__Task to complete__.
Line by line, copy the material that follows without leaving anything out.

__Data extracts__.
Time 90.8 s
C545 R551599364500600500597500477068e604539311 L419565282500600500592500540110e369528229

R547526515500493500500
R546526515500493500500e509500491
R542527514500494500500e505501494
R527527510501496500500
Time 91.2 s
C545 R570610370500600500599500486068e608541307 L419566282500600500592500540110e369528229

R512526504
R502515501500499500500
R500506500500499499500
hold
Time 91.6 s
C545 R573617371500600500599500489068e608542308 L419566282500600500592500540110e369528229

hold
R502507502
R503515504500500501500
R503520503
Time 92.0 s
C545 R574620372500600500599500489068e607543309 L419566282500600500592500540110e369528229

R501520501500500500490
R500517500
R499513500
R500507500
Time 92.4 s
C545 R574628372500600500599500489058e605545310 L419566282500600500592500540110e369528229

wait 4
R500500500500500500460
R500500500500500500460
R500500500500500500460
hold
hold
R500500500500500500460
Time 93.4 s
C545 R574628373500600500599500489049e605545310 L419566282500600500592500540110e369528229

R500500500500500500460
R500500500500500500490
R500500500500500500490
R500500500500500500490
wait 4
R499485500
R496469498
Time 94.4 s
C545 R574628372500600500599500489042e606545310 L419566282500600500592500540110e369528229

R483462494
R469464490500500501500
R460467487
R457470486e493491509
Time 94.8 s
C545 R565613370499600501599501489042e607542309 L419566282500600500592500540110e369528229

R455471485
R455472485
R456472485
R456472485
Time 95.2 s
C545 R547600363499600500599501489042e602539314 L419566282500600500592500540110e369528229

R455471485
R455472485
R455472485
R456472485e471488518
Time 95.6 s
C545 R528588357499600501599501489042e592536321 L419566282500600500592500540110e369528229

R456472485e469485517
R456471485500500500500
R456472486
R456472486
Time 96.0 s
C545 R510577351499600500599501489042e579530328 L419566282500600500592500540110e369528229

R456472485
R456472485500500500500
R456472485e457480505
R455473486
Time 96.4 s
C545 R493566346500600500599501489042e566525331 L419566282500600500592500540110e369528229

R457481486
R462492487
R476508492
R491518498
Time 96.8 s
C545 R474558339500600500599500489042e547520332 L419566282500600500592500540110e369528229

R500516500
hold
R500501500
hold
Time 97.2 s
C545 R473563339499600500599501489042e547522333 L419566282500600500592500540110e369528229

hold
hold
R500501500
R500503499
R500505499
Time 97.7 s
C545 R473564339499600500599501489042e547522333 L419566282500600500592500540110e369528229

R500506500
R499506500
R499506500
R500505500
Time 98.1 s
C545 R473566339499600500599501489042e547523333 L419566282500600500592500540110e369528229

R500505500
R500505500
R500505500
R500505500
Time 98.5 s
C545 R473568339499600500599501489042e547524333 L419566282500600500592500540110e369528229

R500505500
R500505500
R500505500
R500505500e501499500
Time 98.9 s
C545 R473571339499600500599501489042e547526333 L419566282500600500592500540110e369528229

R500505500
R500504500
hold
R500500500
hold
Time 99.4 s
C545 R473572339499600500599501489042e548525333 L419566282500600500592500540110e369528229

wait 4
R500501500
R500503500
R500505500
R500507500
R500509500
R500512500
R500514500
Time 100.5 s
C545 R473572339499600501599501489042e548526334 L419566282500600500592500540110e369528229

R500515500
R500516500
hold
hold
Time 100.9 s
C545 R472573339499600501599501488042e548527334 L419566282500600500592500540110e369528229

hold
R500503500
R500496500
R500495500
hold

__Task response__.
Time 90.8 s
C545 R551599364500600500597500477068e604539311 L419565282500600500592500540110e369528229

R547526515500493500500
R546526515500493500500e509500491
R542527514500494500500e505501494
R527527510501496500500
Time 91.2 s
C545 R570610370500600500599500486068e608541307 L419566282500600500592500540110e369528229

R512526504
R502515501500499500500
R500506500500499499500
hold
Time 91.6 s
C545 R573617371500600500599500489068e608542308 L419566282500600500592500540110e369528229

hold
R502507502
R503515504500500501500
R503520503
Time 92.0 s
C545 R574620372500600500599500489068e607543309 L419566282500600500592500540110e369528229

R501520501500500500490
R500517500
R499513500
R500507500
Time 92.4 s
C545 R574628372500600500599500489058e605545310 L419566282500600500592500540110e369528229

wait 4
R500500500500500500460
R500500500500500500460
R500500500500500500460
hold
hold
R500500500500500500460
Time 93.4 s
C545 R574628373500600500599500489049e605545310 L419566282500600500592500540110e369528229

R500500500500500500460
R500500500500500500490
R500500500500500500490
R500500500500500500490
wait 4
R499485500
R496469498
Time 94.4 s
C545 R574628372500600500599500489042e606545310 L419566282500600500592500540110e369528229

R483462494
R469464490500500501500
R460467487
R457470486e493491509
Time 94.8 s
C545 R565613370499600501599501489042e607542309 L419566282500600500592500540110e369528229

R455471485
R455472485
R456472485
R456472485
Time 95.2 s
C545 R547600363499600500599501489042e602539314 L419566282500600500592500540110e369528229

R455471485
R455472485
R455472485
R456472485e471488518
Time 95.6 s
C545 R528588357499600501599501489042e592536321 L419566282500600500592500540110e369528229

R456472485e469485517
R456471485500500500500
R456472486
R456472486
Time 96.0 s
C545 R510577351499600500599501489042e579530328 L419566282500600500592500540110e369528229

R456472485
R456472485500500500500
R456472485e457480505
R455473486
Time 96.4 s
C545 R493566346500600500599501489042e566525331 L419566282500600500592500540110e369528229

R457481486
R462492487
R476508492
R491518498
Time 96.8 s
C545 R474558339500600500599500489042e547520332 L419566282500600500592500540110e369528229

R500516500
hold
R500501500
hold
Time 97.2 s
C545 R473563339499600500599501489042e547522333 L419566282500600500592500540110e369528229

hold
hold
R500501500
R500503499
R500505499
Time 97.7 s
C545 R473564339499600500599501489042e547522333 L419566282500600500592500540110e369528229

R500506500
R499506500
R499506500
R500505500
Time 98.1 s
C545 R473566339499600500599501489042e547523333 L419566282500600500592500540110e369528229

R500505500
R500505500
R500505500
R500505500
Time 98.5 s
C545 R473568339499600500599501489042e547524333 L419566282500600500592500540110e369528229

R500505500
R500505500
R500505500
R500505500e501499500
Time 98.9 s
C545 R473571339499600500599501489042e547526333 L419566282500600500592500540110e369528229

R500505500
R500504500
hold
R500500500
hold
Time 99.4 s
C545 R473572339499600500599501489042e548525333 L419566282500600500592500540110e369528229

wait 4
R500501500
R500503500
R500505500
R500507500
R500509500
R500512500
R500514500
Time 100.5 s
C545 R473572339499600501599501489042e548526334 L419566282500600500592500540110e369528229

R500515500
R500516500
hold
hold
Time 100.9 s
C545 R472573339499600501599501488042e548527334 L419566282500600500592500540110e369528229

hold
R500503500
R500496500
R500495500
hold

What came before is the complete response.